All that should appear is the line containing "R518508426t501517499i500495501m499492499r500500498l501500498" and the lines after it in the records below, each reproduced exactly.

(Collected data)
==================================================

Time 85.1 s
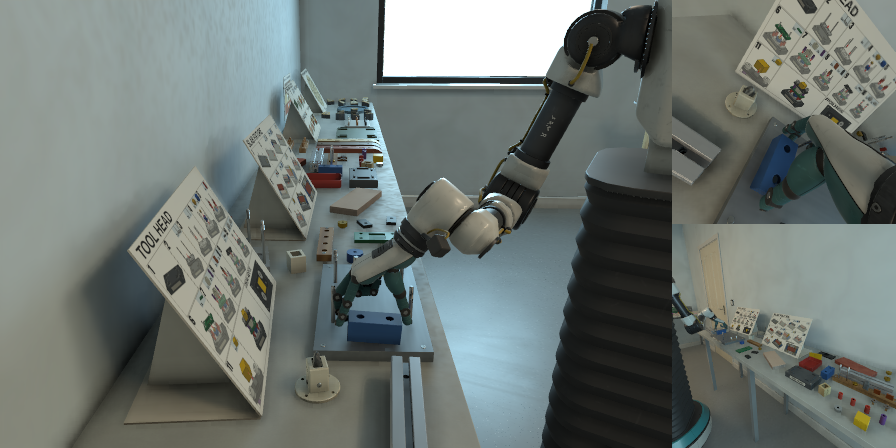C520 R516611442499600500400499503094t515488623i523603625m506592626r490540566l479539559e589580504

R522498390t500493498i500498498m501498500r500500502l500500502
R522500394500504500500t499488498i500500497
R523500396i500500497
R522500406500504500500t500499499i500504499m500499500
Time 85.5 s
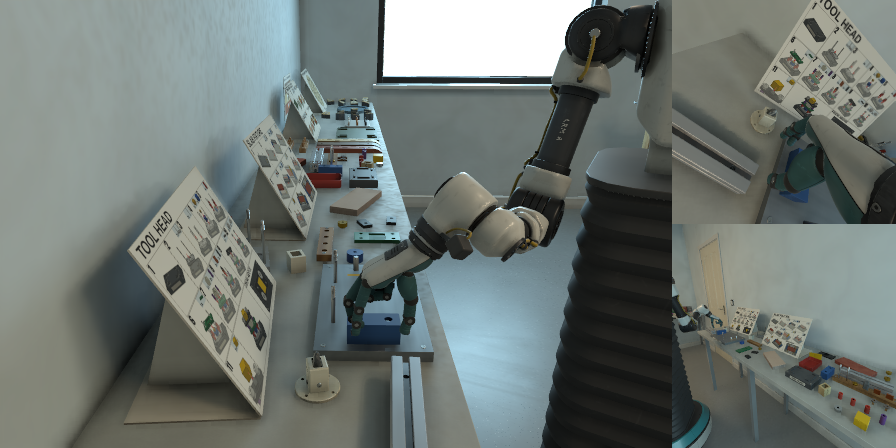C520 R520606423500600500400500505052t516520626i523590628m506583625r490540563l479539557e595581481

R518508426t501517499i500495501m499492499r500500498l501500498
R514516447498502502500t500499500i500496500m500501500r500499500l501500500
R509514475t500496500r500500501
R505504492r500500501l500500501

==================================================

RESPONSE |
R518508426t501517499i500495501m499492499r500500498l501500498
R514516447498502502500t500499500i500496500m500501500r500499500l501500500
R509514475t500496500r500500501
R505504492r500500501l500500501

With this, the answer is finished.